Exercises 5 & 6:
Although seated exercises are low impact and are typically performed
indoors, I feel it is important to provide information regarding
the potential hazards of exercising at any level during the warmest
months of the year. Exercising during the summer months can be
dangerous for any exerciser if they do not maintain adequate levels
of hydration. Prevention of dehydration and heat related illnesses
should be part of the exercise education.
Physiologically, the human
body produces 5-10 times more heat during exercise versus rest.
Excess heat is dissipated through sweat and is often understood
as the human cooling system. Humidity interferes with sweat evaporation
and cooling becomes more and more difficult. If the body is under
a state of dehydration it cannot cool itself efficiently and the
body’s ability to sweat becomes more and more compromised.
As a result, the body will try to keep blood away from the skin
to keep blood pressure appropriate at the core level in order
to sustain cardiac output. Eventually, an ongoing battle between
the skin and the muscles takes place as leg and arm muscles demand
more blood in order to supply much needed oxygen and vital nutrients
to sustain the muscle contraction and relaxation. At the same
time the skin needs an adequate amount of blood sent in its direction
to transport the heat to the peripheral level to cool the body
off. The cardiovascular system is caught in the middle trying
to satisfy both mechanisms. As a result, heart rate increases
to sustain stroke volume which is necessary to maintain cardiac
output.
Signs of heat related
illnesses and dehydration:
Heat Exhaustion: Overall weakness, headache or dizziness, rapid
heartbeat, cold clammy skin and nausea. These signs and symptoms
begin suddenly, sometimes after excessive perspiration and inadequate
fluid intake.
Heat Stroke: Elderly
and obese individuals are at highest risk. Other risk factors
for heat stroke include constant daily dehydration, alcohol use,
heart disease and vigorous exercise. Heat stroke occurs when the
body loses the battle with heat exhaustion. The body stops sweating
and temperature rises rapidly, heartbeat is rapid and shallow
breathing occurs. Victims may become delirious and/or confused.

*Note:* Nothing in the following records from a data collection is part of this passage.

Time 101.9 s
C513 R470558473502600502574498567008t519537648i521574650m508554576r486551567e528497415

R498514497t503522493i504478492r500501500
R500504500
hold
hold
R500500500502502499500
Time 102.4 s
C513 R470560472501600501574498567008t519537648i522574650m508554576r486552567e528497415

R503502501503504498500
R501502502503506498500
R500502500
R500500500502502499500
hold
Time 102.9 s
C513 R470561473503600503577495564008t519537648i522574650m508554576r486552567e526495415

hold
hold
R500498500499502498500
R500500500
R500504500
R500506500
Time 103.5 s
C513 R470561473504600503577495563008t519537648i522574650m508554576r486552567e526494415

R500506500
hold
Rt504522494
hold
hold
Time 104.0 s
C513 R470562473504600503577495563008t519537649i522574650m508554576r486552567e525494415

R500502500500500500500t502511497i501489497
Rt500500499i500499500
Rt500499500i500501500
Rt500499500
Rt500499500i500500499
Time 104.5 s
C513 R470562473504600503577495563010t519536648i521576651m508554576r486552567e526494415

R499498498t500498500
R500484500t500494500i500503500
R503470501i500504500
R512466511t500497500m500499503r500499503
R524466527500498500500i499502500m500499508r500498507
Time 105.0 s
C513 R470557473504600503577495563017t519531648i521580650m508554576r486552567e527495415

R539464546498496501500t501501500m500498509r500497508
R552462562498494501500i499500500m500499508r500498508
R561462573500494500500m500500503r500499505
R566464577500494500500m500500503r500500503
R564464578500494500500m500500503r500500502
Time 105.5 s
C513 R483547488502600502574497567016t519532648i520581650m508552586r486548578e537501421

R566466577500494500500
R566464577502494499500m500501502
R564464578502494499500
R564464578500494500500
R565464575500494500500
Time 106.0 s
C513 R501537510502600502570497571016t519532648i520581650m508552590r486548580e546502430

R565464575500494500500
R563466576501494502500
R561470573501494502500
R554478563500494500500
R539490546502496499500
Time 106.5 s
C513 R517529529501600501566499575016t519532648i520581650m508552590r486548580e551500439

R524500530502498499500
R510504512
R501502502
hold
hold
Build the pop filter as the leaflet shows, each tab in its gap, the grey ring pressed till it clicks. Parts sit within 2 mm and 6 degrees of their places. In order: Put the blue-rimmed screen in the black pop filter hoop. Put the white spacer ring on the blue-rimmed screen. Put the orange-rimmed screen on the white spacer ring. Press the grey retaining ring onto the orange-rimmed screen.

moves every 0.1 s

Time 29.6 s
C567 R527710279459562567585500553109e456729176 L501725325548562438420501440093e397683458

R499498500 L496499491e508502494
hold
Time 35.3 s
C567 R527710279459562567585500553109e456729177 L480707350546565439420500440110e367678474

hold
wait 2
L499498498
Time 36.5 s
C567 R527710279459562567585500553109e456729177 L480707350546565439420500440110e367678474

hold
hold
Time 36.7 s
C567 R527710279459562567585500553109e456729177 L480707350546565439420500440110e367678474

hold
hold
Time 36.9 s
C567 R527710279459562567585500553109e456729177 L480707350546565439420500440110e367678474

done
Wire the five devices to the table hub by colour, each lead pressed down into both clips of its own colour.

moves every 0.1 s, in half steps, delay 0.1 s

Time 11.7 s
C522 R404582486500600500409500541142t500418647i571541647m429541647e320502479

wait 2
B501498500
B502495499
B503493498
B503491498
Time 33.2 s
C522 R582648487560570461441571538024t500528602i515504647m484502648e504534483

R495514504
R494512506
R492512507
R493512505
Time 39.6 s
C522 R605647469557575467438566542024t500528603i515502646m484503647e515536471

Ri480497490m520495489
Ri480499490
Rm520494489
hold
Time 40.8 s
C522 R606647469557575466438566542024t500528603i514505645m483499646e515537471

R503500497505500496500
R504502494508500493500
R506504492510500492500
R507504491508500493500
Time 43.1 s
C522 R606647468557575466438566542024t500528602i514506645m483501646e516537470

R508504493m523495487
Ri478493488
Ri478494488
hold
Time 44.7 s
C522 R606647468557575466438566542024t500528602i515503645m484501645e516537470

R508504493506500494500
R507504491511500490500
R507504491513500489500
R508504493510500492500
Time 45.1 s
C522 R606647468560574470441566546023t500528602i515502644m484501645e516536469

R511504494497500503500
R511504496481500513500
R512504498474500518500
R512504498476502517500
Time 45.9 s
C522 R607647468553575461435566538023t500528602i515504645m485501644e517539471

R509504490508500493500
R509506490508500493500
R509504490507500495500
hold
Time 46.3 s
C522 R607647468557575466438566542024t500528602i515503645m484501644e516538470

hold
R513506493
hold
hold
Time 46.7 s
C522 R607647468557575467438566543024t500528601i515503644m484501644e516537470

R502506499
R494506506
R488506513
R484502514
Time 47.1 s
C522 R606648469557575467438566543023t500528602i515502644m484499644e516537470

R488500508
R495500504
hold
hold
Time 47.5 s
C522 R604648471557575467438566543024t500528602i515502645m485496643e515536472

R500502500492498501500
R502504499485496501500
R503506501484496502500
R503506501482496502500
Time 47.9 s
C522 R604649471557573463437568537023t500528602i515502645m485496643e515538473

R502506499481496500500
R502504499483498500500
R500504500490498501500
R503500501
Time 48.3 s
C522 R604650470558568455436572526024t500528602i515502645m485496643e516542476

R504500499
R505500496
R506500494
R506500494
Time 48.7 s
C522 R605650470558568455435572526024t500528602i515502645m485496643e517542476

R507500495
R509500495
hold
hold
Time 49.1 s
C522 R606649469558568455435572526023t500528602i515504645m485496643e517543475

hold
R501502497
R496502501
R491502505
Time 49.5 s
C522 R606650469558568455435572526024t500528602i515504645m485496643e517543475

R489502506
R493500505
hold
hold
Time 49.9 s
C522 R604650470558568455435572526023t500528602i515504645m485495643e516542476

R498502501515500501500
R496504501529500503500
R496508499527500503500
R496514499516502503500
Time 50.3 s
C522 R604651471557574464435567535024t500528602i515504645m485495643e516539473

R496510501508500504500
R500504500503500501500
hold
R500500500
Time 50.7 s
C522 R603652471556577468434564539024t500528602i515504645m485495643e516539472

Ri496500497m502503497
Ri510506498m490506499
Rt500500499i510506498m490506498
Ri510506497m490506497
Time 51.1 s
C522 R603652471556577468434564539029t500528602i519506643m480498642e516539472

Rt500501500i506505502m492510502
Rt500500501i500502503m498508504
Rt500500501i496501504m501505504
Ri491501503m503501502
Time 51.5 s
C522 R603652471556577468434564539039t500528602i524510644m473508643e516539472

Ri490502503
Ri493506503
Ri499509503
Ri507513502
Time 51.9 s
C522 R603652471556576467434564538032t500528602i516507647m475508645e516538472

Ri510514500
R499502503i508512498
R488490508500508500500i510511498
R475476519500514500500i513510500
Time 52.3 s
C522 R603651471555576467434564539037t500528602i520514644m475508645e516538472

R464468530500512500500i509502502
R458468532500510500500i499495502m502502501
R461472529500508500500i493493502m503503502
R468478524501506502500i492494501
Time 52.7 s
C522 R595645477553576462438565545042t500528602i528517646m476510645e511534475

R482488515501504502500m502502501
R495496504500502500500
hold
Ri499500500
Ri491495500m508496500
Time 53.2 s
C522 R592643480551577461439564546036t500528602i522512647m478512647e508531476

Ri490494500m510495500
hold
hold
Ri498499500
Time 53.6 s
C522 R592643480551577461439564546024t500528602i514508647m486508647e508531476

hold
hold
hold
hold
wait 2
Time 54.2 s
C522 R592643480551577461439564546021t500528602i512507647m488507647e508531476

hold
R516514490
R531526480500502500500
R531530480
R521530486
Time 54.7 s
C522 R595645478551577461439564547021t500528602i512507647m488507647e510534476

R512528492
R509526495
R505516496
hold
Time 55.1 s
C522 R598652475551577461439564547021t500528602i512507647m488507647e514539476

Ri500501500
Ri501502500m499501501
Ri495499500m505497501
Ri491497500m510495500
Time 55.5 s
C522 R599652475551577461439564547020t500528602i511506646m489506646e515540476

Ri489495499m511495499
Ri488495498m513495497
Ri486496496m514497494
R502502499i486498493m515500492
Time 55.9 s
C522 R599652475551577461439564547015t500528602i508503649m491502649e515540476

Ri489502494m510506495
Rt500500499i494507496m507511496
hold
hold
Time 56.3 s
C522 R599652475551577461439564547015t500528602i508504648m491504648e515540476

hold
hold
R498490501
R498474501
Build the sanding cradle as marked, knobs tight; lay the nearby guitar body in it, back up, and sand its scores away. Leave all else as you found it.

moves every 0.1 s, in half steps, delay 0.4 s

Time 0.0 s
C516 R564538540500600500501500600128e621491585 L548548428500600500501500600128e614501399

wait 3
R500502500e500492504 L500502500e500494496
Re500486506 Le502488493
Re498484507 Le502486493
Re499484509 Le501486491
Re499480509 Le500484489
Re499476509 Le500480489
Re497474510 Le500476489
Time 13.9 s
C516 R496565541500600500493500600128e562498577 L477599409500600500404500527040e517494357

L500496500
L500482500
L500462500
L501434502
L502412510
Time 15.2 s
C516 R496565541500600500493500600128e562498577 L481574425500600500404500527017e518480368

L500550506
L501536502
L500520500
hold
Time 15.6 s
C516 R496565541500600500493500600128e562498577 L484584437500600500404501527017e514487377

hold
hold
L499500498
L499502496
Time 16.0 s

Fainting can be the first sign in the elderly.
Dehydration: Marked
thirst, infrequent urination, dry mouth, nausea, headache, dizziness
and or light-headedness.
Heat Cramps: Painful muscle spasms. Usually occurs after vigorous
exercise and possibly during the nighttime when individuals are
asleep.
It is important for health
care professionals to share with their patients’ safety
tips to ensure safe outdoor exercise.
Some of these symptoms also parallel symptoms of low blood sugar,
therefore carrying your meter along with glucose tablets and water
in a waist pack is always wise.
Tips for safe exercise
during the summer months:
1. If the temperature is greater than 85 degrees and the humidity
is greater than 75%, it is best to exercise indoors. If outdoors
is a must, exercise early in the morning, after breakfast or later
in the evening after your evening meal. Always avoid the 10am-4pm
window as temperatures are at their peak.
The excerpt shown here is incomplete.